I spend my morning working out and making my best attempt at grocery shopping. Jax talks in his sleep. The last whole night we spent together he told me all about some cookies he used to eat as a kid—something to do with wheels, wagons, and jam. That boy and his jam. I find something fitting the description in the global foods section at the grocery, and buy him some actual jam too, because he’s run out and we’re domesticated as fuck right now.

Then I go home and dump it all in my apartment before I head down to work.

I have a busy day. Payroll and staff schedules keep me occupied right up until the bar opens for happy hour. I’m not in the mood for people, or faking a sunny disposition. I dodge the bar and roam around, restless, checking my phone every ten minutes to see when Jax is coming home, and where he’s planning on laying his head for the night. I rarely ask him to stay with me, I let him choose, but tonight I just need him close. I don’t know why, I just do.

So tell him.

No. Because that would mean missing out on hours of yearning for something he’d willingly give me if I’d just fucking ask, and where’s the “fun” in that?

Happy hour has passed by the time my phone buzzes in my pocket. I’m on the bar, covering staff breaks, and I don’t get a moment to reach for it. Resentment seeps out of me, and I struggle to keep up the facade of caring what the whole damn world wants to drink. My bland smiles start to hurt.

Rainn gives me a look. He’s better at this than I am. Dude can charm the birds from the trees when he wants to, and I gladly let him take my place.

Away from the bar, the tension in my chest fades. I finally find my phone and read the three messages Jax has sent me in the last hour.

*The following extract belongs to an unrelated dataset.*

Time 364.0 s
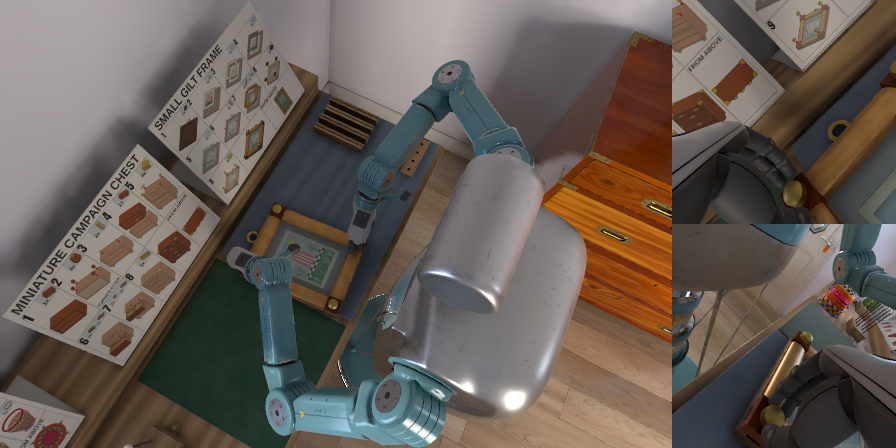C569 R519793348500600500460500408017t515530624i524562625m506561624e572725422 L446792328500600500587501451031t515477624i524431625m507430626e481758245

Jax:Back at HQ. Might be a while

Jax:Leaving now

Jax:You’re busy. I’ll be next door for a bit

Next door. It takes a minute to compute that he means the Veritas side of V and V, the bookstore I rarely have cause to visit. I give Rainn the signal that I’m stepping out, then I follow the pull in my chest out of the bar and into the cozy space where it all began for V and V. Even without spotting Jax at one of the tables by the window, I get hit with an instant wave of calm. I’m not a book person, but this place has good vibes, man.

Then I do spot him and I feel like I’ve swallowed a fucking benzo.

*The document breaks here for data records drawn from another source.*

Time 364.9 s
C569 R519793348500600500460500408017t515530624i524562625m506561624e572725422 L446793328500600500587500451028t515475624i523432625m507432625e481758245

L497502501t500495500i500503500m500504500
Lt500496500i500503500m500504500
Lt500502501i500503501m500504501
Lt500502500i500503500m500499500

I weave my way through the shelves and tables to where Jax is folded into an armchair, ear buds jammed into his ears as he glowers at his laptop on the thick wooden desk in front of him. The scene is all kinds of cute. I wonder if he’s watching the lynx footage for the thousandth time. I take a peek over his shoulder and see a freeze frame of my own face. Awesome. That’ll teach me.